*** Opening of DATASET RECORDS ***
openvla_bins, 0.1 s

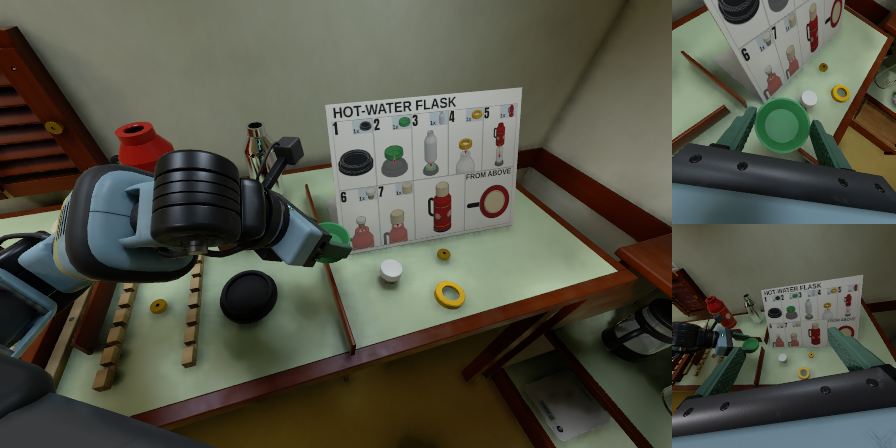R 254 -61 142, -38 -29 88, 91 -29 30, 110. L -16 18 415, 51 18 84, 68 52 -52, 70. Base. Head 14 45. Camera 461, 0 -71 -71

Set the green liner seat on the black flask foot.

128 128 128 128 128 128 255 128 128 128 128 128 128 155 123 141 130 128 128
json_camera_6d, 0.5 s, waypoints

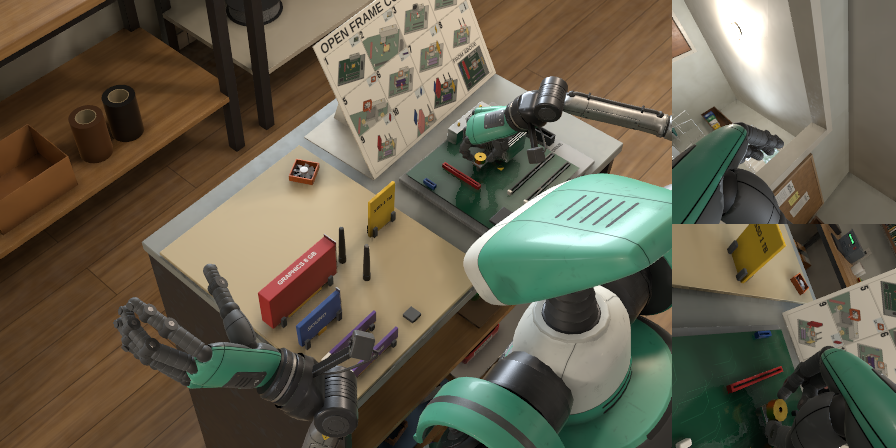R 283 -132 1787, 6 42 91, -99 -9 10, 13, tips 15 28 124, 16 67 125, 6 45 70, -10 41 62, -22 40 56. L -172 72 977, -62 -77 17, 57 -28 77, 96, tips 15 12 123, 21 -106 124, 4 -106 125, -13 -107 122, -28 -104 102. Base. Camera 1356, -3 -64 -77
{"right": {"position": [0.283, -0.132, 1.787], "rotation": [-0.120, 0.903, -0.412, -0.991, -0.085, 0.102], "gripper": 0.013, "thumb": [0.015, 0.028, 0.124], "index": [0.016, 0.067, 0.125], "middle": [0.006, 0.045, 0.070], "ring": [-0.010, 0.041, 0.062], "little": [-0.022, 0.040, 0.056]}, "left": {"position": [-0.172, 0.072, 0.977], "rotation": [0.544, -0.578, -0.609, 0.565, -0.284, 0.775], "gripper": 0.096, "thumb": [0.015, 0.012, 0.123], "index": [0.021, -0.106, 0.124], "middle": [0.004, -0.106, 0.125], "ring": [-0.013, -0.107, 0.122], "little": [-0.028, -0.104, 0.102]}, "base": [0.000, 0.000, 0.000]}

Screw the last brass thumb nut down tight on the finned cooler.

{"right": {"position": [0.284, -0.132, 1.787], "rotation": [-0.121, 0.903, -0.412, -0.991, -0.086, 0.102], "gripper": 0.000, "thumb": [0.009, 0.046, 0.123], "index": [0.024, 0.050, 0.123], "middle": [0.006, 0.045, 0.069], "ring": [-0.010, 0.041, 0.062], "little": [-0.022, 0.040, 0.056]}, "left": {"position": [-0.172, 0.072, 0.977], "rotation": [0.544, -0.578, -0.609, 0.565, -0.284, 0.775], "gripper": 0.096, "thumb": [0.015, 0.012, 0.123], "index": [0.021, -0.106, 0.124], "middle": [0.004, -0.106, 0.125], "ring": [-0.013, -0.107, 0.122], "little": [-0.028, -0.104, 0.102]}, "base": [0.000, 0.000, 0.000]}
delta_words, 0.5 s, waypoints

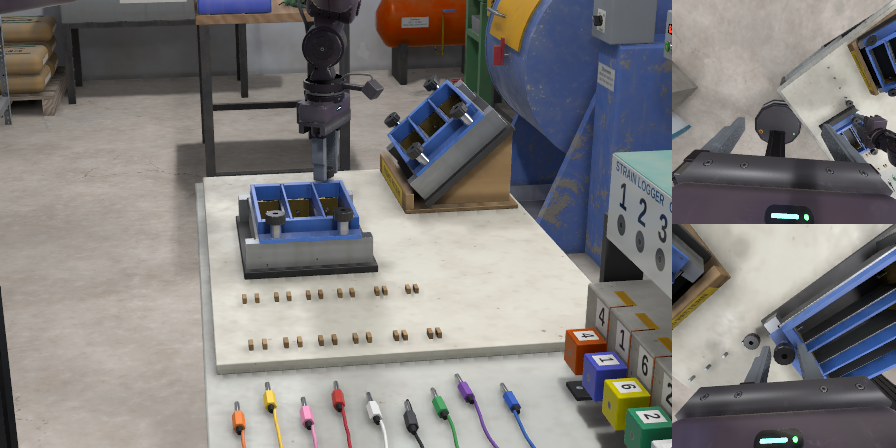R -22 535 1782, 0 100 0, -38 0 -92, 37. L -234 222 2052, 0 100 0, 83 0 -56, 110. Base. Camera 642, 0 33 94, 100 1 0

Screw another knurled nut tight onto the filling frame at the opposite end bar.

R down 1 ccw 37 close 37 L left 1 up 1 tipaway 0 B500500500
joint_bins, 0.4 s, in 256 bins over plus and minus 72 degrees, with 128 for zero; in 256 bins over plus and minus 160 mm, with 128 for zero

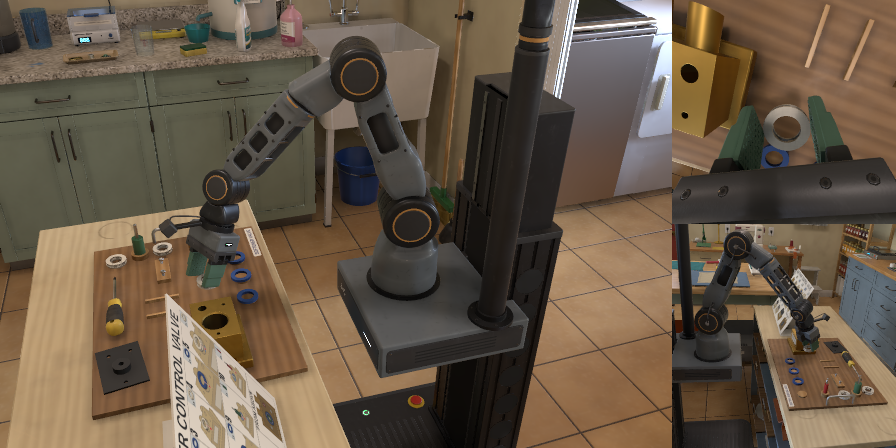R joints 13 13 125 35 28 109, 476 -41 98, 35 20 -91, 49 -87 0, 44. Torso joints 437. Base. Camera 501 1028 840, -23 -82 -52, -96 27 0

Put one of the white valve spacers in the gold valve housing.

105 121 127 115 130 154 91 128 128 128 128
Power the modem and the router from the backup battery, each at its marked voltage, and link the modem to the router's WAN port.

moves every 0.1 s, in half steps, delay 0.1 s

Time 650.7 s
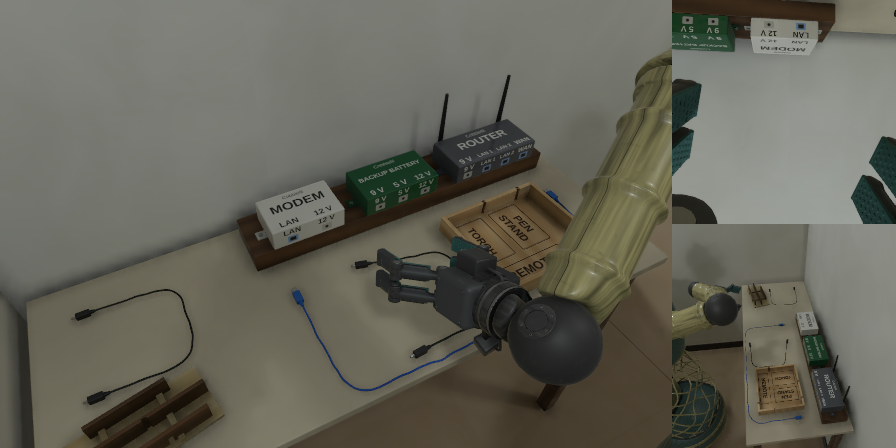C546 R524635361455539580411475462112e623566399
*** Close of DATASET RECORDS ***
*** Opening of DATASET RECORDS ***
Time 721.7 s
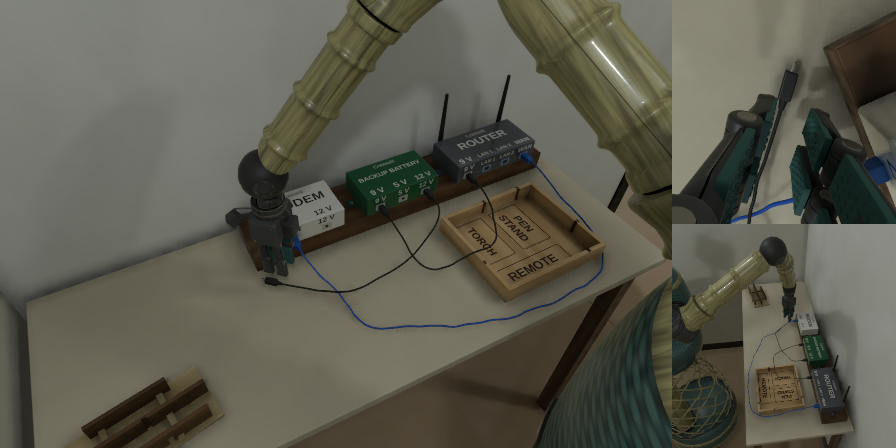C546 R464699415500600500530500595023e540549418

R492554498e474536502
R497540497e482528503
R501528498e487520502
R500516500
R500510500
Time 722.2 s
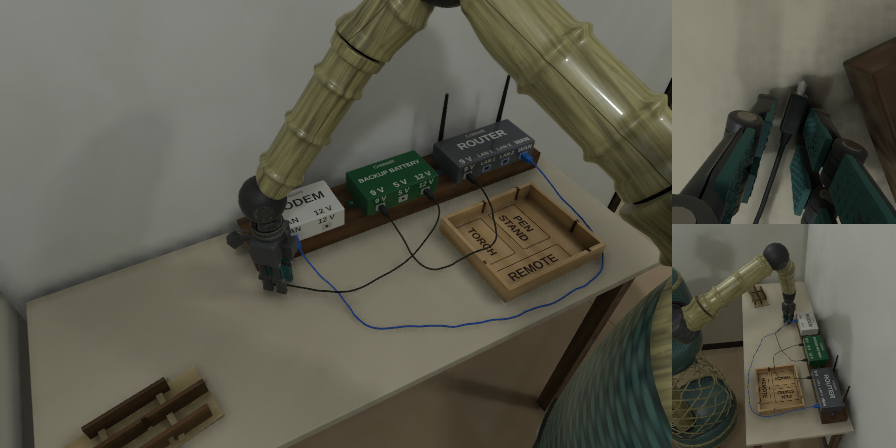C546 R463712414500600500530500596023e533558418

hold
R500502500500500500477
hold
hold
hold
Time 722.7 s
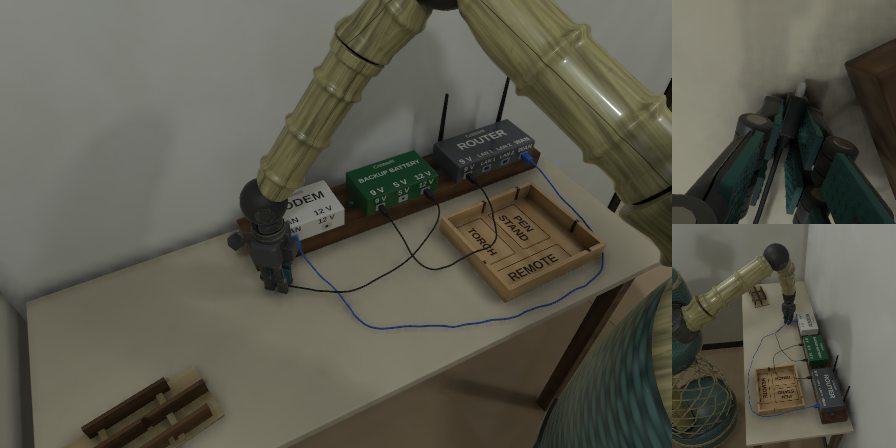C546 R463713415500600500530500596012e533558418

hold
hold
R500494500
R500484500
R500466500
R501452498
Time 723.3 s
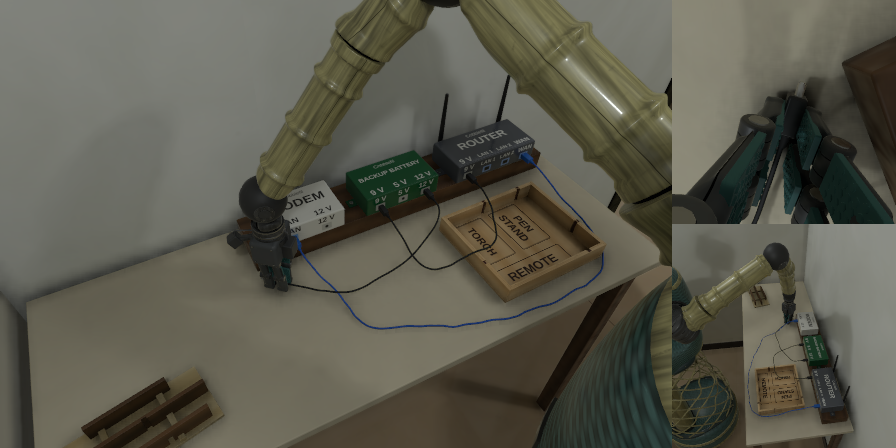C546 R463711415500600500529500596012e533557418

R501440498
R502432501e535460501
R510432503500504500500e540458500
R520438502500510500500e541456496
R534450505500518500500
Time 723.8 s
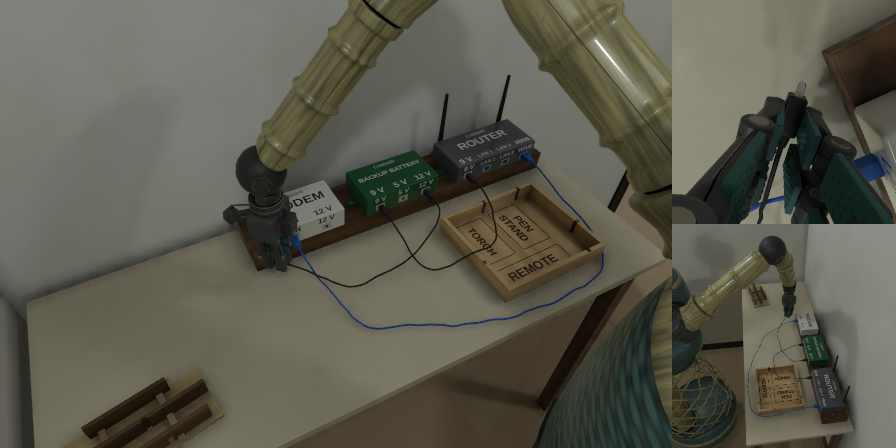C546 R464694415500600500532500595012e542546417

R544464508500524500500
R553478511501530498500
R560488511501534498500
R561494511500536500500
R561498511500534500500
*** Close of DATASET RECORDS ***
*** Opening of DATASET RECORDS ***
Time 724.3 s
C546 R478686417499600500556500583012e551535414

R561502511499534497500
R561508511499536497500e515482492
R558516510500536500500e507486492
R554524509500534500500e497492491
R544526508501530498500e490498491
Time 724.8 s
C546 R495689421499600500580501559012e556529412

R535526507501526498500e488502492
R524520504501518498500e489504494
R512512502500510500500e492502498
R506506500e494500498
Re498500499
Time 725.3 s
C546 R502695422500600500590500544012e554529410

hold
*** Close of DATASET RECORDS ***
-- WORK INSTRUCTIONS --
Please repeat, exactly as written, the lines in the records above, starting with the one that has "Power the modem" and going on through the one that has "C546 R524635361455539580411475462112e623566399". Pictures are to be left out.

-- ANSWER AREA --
Power the modem and the router from the backup battery, each at its marked voltage, and link the modem to the router's WAN port.

moves every 0.1 s, in half steps, delay 0.1 s

Time 650.7 s
C546 R524635361455539580411475462112e623566399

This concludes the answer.